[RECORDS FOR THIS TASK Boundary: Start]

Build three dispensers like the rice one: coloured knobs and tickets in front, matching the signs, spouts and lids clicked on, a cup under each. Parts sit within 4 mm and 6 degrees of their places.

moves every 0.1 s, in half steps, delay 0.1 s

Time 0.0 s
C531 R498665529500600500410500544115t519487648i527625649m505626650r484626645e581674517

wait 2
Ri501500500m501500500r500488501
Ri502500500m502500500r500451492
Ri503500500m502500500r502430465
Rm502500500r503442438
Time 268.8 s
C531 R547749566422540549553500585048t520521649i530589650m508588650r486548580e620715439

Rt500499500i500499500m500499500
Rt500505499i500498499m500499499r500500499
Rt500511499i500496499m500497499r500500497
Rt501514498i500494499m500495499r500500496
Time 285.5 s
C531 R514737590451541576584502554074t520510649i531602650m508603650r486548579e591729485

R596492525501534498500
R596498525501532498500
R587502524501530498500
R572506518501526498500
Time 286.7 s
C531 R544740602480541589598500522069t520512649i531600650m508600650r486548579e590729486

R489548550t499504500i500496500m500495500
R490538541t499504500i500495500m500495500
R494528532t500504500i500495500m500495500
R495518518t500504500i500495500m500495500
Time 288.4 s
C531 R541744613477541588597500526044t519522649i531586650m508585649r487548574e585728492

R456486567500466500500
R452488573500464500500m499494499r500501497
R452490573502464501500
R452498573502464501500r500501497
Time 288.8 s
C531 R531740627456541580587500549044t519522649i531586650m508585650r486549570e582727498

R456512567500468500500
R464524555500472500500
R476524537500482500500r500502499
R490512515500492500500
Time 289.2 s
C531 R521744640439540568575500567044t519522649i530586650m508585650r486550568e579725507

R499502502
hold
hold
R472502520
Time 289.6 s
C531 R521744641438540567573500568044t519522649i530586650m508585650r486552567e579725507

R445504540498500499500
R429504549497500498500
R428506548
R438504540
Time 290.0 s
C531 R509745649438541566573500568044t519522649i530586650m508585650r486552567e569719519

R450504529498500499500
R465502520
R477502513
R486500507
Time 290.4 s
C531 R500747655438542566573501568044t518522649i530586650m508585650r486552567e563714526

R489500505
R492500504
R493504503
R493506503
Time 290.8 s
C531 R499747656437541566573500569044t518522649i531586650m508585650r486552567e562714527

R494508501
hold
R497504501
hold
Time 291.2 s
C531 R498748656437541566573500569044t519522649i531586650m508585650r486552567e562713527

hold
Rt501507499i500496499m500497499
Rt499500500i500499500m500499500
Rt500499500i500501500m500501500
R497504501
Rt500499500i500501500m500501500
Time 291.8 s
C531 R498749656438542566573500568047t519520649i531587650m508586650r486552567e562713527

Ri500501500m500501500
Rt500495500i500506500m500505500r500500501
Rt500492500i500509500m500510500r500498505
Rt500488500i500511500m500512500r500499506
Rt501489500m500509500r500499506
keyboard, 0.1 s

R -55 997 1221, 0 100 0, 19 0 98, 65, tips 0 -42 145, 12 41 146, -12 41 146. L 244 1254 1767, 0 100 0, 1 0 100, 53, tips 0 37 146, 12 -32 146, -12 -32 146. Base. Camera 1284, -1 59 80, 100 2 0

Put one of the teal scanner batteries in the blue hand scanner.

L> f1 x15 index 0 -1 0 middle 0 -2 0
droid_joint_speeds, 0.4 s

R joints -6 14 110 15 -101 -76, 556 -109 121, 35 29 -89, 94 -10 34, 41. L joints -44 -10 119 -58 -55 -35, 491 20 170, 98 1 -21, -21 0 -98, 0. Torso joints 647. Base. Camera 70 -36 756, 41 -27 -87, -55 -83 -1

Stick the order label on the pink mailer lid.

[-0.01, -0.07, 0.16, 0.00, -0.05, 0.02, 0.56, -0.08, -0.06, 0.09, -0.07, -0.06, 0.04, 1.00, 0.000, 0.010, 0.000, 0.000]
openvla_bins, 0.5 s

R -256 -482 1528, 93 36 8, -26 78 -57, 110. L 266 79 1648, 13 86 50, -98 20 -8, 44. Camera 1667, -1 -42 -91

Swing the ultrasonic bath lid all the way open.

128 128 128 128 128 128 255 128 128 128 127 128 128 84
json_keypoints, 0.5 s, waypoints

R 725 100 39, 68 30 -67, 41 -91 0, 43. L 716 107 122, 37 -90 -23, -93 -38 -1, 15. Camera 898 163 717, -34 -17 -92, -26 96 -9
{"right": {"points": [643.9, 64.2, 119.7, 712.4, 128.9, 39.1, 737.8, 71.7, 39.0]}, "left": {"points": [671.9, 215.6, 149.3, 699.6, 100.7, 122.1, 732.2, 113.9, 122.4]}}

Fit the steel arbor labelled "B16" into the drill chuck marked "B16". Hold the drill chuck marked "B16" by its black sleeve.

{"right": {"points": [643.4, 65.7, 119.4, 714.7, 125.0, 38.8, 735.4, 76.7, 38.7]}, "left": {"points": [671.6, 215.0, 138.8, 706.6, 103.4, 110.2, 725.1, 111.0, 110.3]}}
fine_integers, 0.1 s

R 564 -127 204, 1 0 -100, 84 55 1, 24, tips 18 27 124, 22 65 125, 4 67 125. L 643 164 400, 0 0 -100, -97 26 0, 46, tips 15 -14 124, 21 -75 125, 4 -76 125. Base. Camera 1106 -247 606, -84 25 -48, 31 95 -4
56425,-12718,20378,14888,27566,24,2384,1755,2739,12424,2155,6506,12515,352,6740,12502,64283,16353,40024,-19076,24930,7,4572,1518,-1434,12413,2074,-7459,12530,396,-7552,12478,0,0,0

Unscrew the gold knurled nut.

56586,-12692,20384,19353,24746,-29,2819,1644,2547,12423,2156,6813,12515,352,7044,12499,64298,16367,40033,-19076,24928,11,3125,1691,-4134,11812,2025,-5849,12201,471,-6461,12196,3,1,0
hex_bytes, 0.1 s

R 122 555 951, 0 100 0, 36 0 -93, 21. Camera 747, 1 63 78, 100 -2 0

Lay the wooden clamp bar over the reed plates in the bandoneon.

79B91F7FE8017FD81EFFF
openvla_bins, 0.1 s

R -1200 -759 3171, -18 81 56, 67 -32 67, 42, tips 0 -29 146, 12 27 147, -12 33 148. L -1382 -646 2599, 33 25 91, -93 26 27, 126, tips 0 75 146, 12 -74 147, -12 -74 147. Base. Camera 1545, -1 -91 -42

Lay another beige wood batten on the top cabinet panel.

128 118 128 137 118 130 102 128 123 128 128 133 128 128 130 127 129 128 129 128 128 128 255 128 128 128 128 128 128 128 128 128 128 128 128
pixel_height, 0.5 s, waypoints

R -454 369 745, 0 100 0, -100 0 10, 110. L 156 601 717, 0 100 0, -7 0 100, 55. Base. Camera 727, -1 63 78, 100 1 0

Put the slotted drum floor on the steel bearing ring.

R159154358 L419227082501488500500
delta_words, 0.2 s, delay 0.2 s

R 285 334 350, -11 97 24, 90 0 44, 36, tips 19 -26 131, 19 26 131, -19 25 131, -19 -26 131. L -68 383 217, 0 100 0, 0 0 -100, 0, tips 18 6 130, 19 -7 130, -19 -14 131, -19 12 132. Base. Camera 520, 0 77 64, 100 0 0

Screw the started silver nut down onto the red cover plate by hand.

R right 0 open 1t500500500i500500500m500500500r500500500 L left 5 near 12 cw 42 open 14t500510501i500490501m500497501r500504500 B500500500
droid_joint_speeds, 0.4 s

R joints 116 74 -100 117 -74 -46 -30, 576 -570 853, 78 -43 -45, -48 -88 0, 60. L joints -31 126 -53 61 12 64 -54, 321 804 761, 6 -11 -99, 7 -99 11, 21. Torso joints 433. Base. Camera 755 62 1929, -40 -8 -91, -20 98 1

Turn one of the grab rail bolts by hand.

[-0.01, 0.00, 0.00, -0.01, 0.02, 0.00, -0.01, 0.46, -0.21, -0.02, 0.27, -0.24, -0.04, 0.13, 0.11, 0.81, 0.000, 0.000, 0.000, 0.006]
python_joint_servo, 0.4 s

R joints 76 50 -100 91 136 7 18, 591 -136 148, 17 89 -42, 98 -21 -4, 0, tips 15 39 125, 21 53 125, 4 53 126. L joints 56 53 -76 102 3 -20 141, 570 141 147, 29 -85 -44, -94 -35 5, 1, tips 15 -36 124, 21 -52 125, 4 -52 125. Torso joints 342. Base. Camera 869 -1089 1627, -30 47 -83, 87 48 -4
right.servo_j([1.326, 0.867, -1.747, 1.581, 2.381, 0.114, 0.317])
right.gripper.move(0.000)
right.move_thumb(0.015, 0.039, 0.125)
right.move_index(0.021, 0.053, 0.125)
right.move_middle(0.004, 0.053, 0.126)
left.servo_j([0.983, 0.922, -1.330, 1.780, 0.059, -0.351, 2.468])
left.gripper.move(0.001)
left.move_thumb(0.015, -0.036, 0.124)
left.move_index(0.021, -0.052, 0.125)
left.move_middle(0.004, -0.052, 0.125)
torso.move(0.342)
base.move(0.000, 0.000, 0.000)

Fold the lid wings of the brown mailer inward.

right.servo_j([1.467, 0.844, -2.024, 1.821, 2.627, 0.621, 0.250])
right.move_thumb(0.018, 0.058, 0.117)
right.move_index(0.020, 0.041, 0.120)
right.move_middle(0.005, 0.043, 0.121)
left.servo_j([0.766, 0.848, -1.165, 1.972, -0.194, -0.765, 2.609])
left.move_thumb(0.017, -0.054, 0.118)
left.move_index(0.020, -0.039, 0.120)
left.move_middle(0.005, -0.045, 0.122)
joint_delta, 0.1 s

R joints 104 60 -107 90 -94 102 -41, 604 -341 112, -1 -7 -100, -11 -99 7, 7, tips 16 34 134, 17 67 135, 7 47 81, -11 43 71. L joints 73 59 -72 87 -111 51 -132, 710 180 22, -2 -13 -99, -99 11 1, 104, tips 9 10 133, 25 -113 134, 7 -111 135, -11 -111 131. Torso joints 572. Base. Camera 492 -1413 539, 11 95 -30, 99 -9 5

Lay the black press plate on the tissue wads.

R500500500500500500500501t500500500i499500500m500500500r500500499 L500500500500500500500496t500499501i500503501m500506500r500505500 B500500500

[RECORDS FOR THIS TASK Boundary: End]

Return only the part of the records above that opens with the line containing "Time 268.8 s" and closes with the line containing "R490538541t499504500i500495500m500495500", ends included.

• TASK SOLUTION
Time 268.8 s
C531 R547749566422540549553500585048t520521649i530589650m508588650r486548580e620715439

Rt500499500i500499500m500499500
Rt500505499i500498499m500499499r500500499
Rt500511499i500496499m500497499r500500497
Rt501514498i500494499m500495499r500500496
Time 285.5 s
C531 R514737590451541576584502554074t520510649i531602650m508603650r486548579e591729485

R596492525501534498500
R596498525501532498500
R587502524501530498500
R572506518501526498500
Time 286.7 s
C531 R544740602480541589598500522069t520512649i531600650m508600650r486548579e590729486

R489548550t499504500i500496500m500495500
R490538541t499504500i500495500m500495500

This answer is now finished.